泉相班的掌柜的便让他在院子里打杂,直到陆大山回来,他才算是脱离了半奴隶的生活。
只不过二十多年的日夜已经在潜移默化间让陆小不自知的把这里当了家。中午晚上还是回来吃饭睡觉,并不去警队宿舍混日子。
“死人了,快来人啊!死人了!”
前院二楼的房间里,一声凄厉的叫喊带着恐慌和惊诧传了出来。
陆小听到死人了腾地一下从做菜的案板上站到地上,放下碗筷就要往外跑。
没想到衣袖一下子被刚干完活正要抽烟放松的陆大山抓住。
“你干嘛去?”
“死人了你没听见吗?”
陆小急着反问。
“废话,我又不聋当然听见了。
可是你也不想想,这是泉香班!是窑子!见天的观音坐莲,老汉推车,累死累活。死个把人有什么奇怪的。”

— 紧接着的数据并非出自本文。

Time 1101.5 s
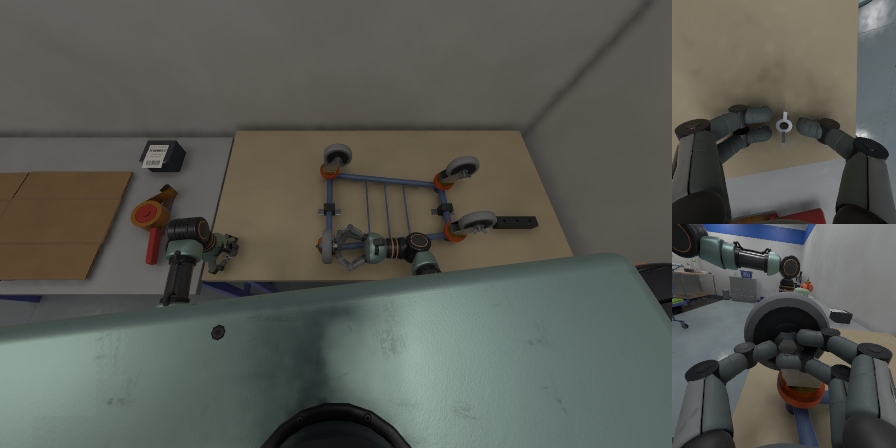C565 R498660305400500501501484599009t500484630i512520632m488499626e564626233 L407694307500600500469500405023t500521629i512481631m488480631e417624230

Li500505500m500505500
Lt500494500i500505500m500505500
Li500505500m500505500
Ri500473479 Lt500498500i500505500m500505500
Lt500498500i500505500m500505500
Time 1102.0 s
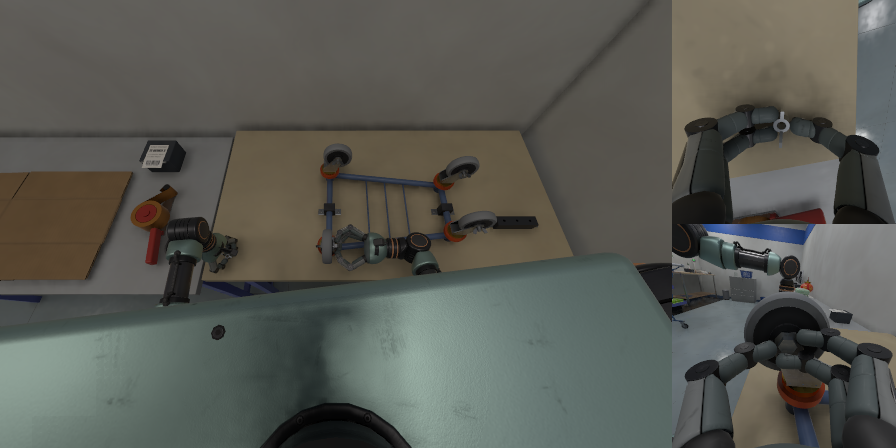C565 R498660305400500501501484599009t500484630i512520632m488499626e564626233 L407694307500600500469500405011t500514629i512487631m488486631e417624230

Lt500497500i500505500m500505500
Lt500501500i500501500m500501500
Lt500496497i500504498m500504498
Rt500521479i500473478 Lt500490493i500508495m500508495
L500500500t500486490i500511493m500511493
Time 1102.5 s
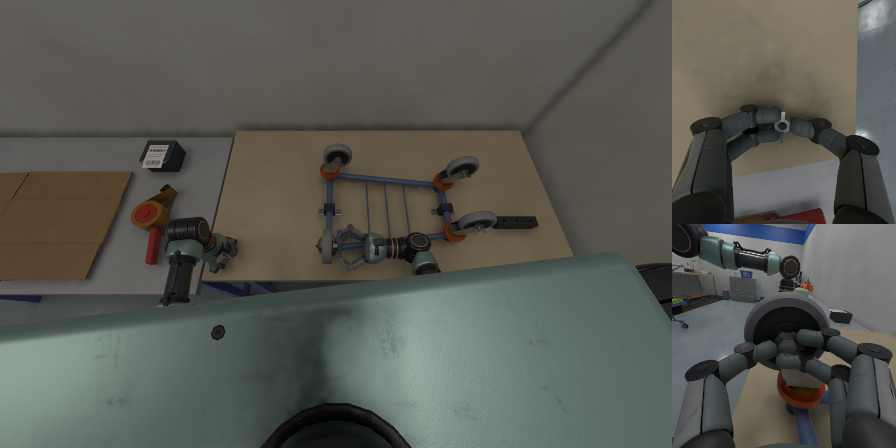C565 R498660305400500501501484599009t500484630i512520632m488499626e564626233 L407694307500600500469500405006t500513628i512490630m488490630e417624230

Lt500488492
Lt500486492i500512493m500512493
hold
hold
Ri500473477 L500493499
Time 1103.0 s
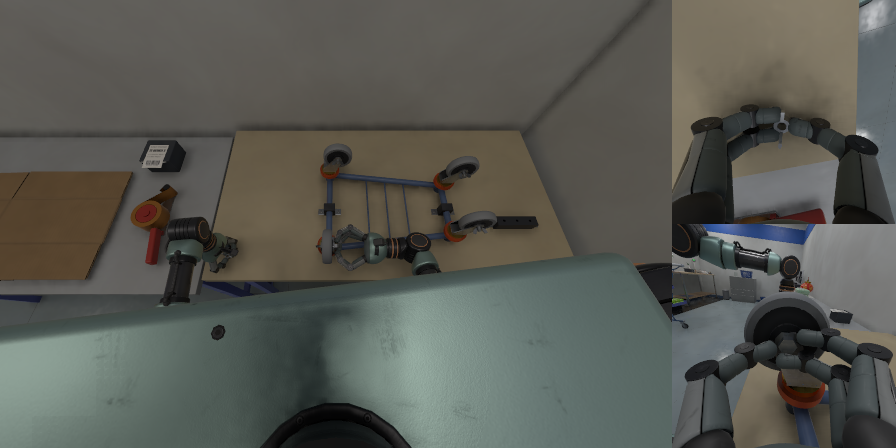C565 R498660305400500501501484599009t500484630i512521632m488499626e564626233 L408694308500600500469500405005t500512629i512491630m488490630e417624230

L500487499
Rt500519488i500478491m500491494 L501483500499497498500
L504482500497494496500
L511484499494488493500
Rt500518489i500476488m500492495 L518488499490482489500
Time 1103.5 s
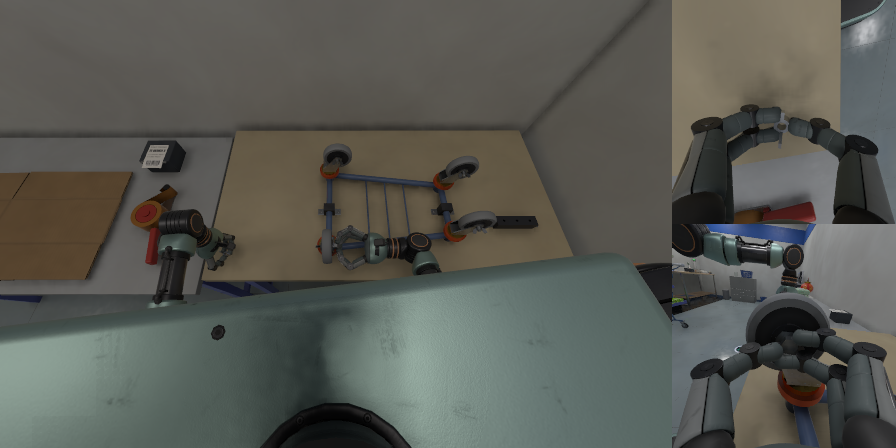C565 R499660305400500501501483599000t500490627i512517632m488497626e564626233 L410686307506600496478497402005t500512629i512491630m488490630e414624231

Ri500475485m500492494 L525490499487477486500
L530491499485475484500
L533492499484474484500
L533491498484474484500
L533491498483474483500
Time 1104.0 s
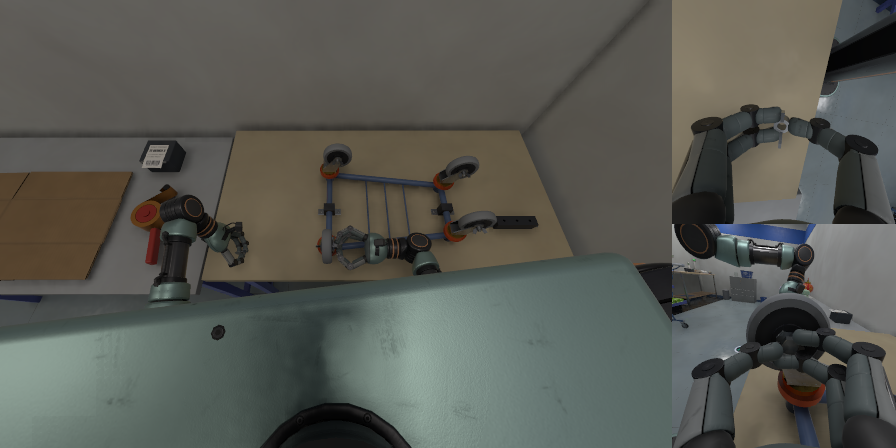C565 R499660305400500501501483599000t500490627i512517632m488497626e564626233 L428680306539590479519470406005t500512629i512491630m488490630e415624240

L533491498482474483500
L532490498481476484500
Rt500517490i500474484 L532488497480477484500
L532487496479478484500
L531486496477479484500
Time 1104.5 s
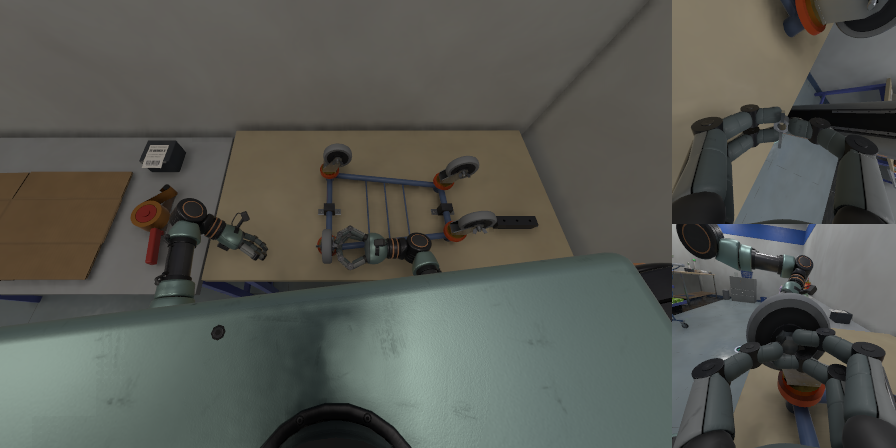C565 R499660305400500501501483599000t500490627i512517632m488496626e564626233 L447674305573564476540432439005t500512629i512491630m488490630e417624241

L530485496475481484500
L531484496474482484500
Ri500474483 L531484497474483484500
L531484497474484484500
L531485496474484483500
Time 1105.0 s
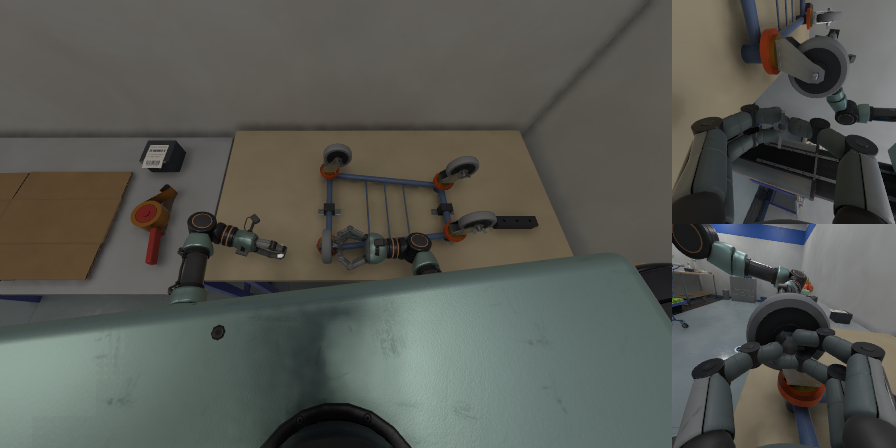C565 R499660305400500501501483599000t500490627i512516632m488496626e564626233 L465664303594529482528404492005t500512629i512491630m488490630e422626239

陆大山的解释让陆小差点吐血。不过他知道老爹是不想让他沾染人命案子。衙门里对这种事的说道最多了,弄不好就挡了别人财路。
自己在泉香班长大,搅扰进去身份十分尴尬。
正说着话,院子里护院兼跑腿的大喇叭匆匆跑了过来。
“陆警官,快点过去看看吧,樱桃姐死在房里了。”
陆小和陆大山听说死的人是小樱桃,一起“啊”了一声。
陆小听完二话不说就往前院的木楼上跑,陆大山也茫茫然的松开了抓着儿子胳膊的手。眼里满是惊异。